When this happens, we have people publishing studies with terrible analyses but highly sharable titles (anyone remember the himmicanes paper?), with the people at the top calling anyone who questions their shoddy research “methodological terrorists”.
I know I have at least one friend who is rolling their eyes right now, because I always make fun of the reproducibility crisis in psychology.

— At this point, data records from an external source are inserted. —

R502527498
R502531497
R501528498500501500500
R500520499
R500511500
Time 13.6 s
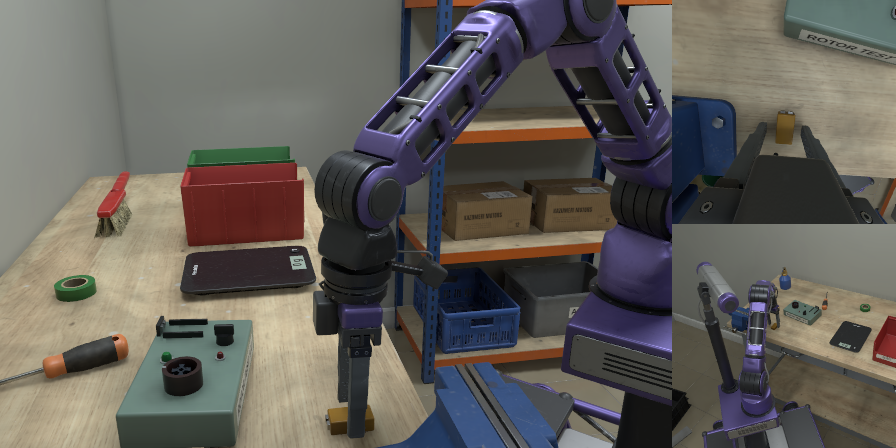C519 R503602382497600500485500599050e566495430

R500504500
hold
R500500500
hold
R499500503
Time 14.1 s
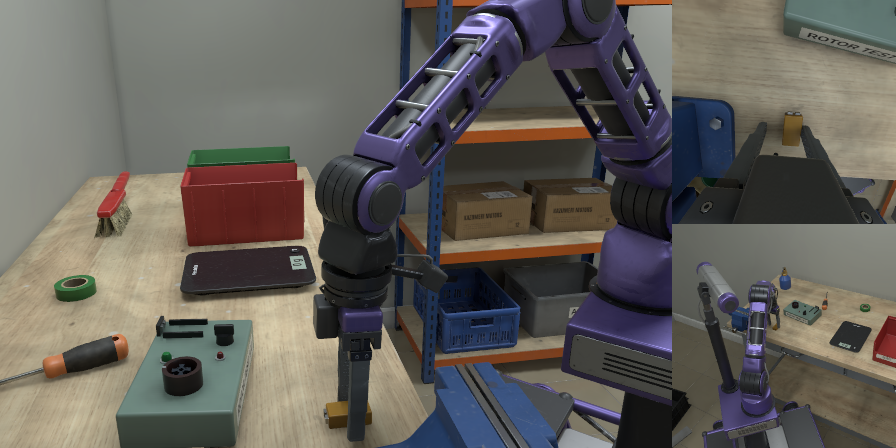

But I’m just using that because it’s a convenient example. What I’m really worried about is the Effective Altruism community.
(Effective Altruism is a movement that attempts to maximize the good that charitable donations can do by encouraging donation to the charities that have the highest positive impact per dollar spent. One list of highly effective charities can be found on GiveWell; Givewell has demonstrated a noted trend away from novelty such that I believe this post does not apply to them.)
We are a group of people with countless forums and blogs, as well as several organizations devoted to analyzing the evidence around charity effectiveness. We have conventional organizations, like GiveWell, coexisting with less conventional alternatives, like Wild-Animal Suffering Research.
All of these organizations need to justify their existence somehow. All of these blogs need to get shares and upvotes from someone.
If you believe (like I do) that the number of good charity recommendations might be quite small, then it follows that a large intellectual ecosystem will quickly exhaust these possibilities and begin finding plausible sounding alternatives.
I find it hard to believe that this isn’t already happening. We have people claiming that giving your friends cash or buying pizza for community events is the most effective charity. We have discussions of whether there is suffering in the fundamental particles of physics.
Effective Altruism is as much a philosophy movement as an empirical one. It isn’t always the case that we’ll be using P-values and statistics in our assessment. Sometimes, arguments are purely moral (like arguments about how much weight we should give to insect suffering). But both types of arguments can eventually drift into plausible sounding nonsense if we exhaust all of the real content.
There is no reason to expect that we should be able to tell when this happens. Certainly, experimental psychology wasn’t able to until several years after much-hyped studies more-or-less stopped replicating, despite a population that many people would have previously described as full of serious-minded empiricists. Many psychology researchers still won’t admit that much of the past work needs to be revisited and potentially binned.
This is a problem of incentives, but I don’t know how to make the incentives any better. As a blogger (albeit one who largely summarizes and connects ideas first broached by others), I can tell you that many of the people who blog do it because they can’t not write. There’s always going to be people competing to get their ideas heard and the people who most consistently provide satisfying insights will most often end up with more views.
Therefore, I suggest caution. We do not know how many true insights we should expect, so we cannot tell how likely to be true anything that feels insightful actually is. Against this, the best defense is highly developed scepticism. Always remember to ask for implications of new insights and to determine what information would falsify them. Always assume new insights have a low chance of being true. Notice when there seems to be a pressure to produce novel insights long after the low hanging fruit is gone and be wary of anyone in tat ecosystem.
We might not be able to change novelty culture, but we can do our best to guard against it.